**Background**: A preorder is a binary relation $\leq$ which is reflexive and transitive. We can write the transitive property as ${\leq}(a,b)\wedge{\leq}(b,c)\to{\leq}(a,c)$. There are additional axioms that give us partial orders etc., so plenty of everyday "order" concepts can be modeled with such a binary relation.

Similarly, a category has a composition of morphisms $\circ$, which has identities and sends $C(a,b)\times C(b,c)\to C(a,c)$. So we can also model an preordered set as a category in which every hom-set has at most one morphism. I haven't really studied this perspective, but I gather that it's useful.

Now, a cyclic ordering is more naturally a ternary relation! Its version of transitivity states that $(a,b,c)\wedge(a,c,d)\to(a,b,d)$. A cyclic ordering is also cyclic: $(a,b,c)\to(b,c,a)$. If you hunt around Wikipedia you can find a few different kinds of cyclic orders with more or less restrictive axioms. For this question, let's understand "cyclic order" broadly, so it might be strict or not, and it might be total or not: whatever is convenient!

**Question**: Would it be useful to model cyclically ordered sets as categories? How would you do it?

I'm guessing that higher categories might be useful, so that you can replace the ternary relation $(a,b,c)$ with a 2-morphism like $(a\rightarrow b)\Rightarrow(a\rightarrow c)$, and there could be a composition of 2-morphisms like $$\left[(a\rightarrow b)\Rightarrow(a\rightarrow c)\right]\times\left[(a\rightarrow c)\Rightarrow(a\rightarrow d)\right]\mapsto\left[(a\rightarrow b)\Rightarrow(a\rightarrow d)\right].$$ But I'm getting way out of my depth here!

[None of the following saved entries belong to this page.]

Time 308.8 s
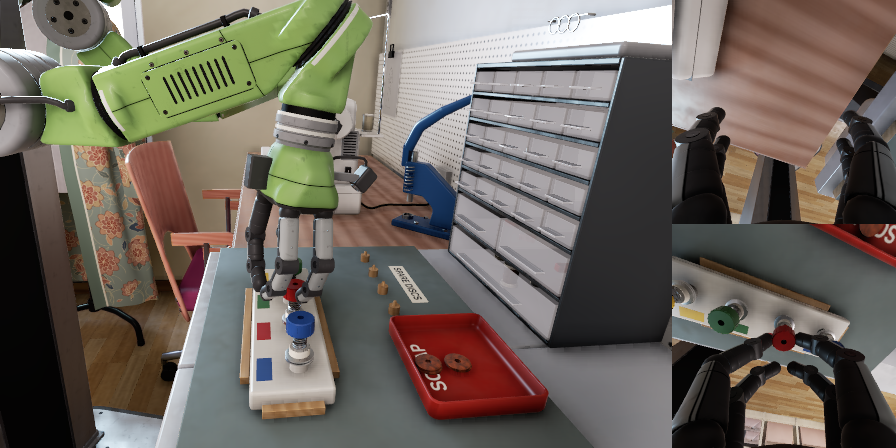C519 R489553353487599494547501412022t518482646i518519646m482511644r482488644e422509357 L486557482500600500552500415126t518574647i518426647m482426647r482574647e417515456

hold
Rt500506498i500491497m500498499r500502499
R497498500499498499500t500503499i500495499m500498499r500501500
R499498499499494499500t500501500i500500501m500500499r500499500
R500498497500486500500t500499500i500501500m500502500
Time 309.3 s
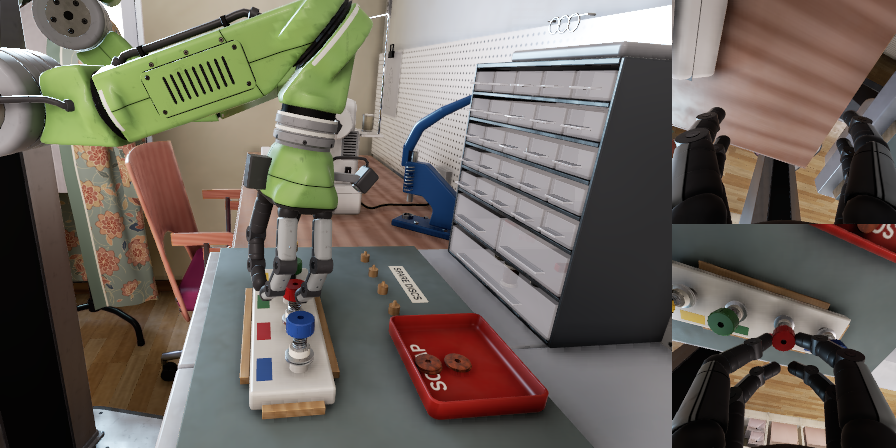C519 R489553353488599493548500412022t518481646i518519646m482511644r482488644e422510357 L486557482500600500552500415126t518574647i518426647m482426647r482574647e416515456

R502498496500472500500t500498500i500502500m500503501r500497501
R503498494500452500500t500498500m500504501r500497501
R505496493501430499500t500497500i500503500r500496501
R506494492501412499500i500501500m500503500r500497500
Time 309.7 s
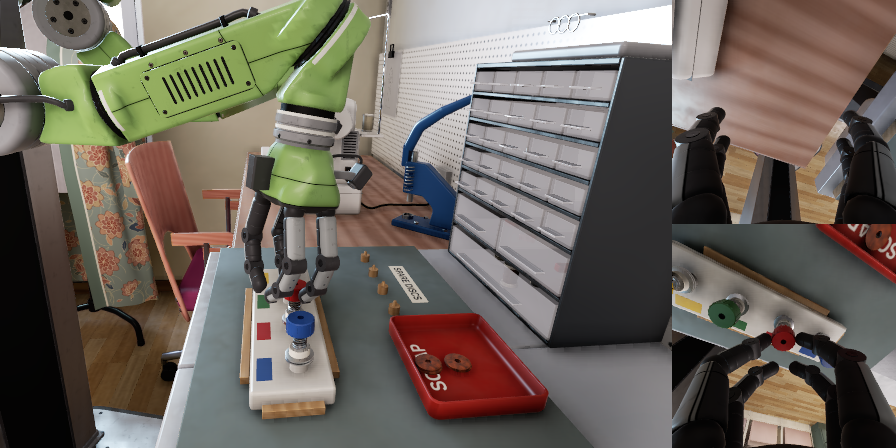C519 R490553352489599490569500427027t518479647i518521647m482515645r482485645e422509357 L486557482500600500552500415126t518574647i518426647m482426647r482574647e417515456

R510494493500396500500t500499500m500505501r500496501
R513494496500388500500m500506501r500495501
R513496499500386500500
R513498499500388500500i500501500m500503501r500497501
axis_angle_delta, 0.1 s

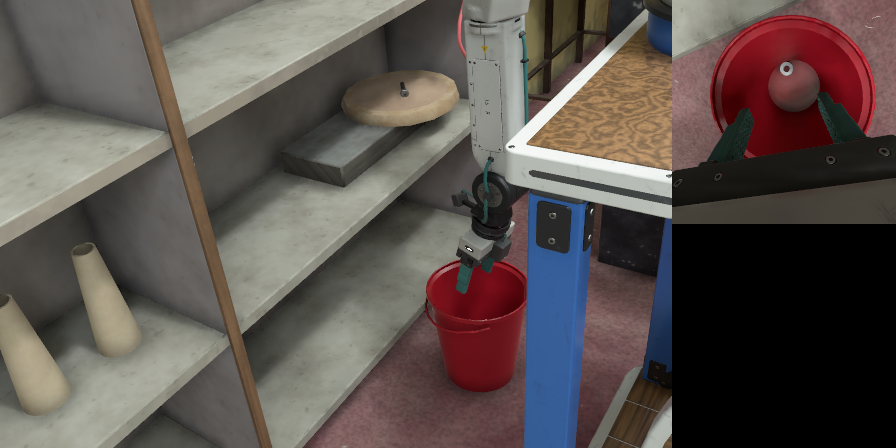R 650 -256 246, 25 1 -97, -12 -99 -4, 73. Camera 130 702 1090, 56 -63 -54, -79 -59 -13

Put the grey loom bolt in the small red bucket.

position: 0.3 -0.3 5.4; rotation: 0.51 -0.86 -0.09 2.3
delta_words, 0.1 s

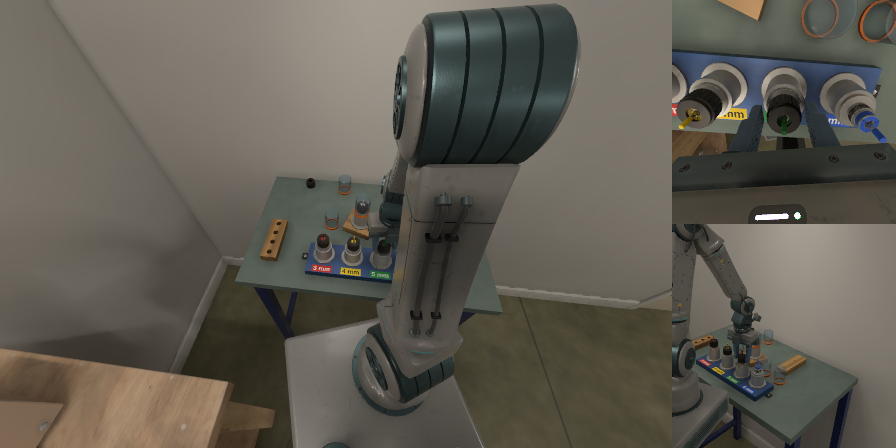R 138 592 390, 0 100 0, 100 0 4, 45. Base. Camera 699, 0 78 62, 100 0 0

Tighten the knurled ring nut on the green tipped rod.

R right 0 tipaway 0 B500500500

I've skimmed over some higher categories on nLab, and I don't see a kind of 2-morphism that does quite what I want. Simplicial 2-morphisms looked promising at first, but they don't seem to compose in the right way. Is that idea a dead end?

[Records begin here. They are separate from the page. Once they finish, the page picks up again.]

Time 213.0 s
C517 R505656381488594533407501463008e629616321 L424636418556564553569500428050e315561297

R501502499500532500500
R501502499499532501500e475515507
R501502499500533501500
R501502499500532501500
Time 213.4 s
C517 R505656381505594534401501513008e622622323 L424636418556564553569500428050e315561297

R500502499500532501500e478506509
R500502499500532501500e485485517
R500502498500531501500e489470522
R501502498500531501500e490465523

Note that I'm *not* asking about any category of monotone functions between cyclically ordered sets. At least, I don't think that's what I'm asking.

This question was previously asked on Math.SE, but it hasn't prompted an answer. I'm hoping someone here might be able to help, even though it's not a research question for me. I'm just curious. Thanks!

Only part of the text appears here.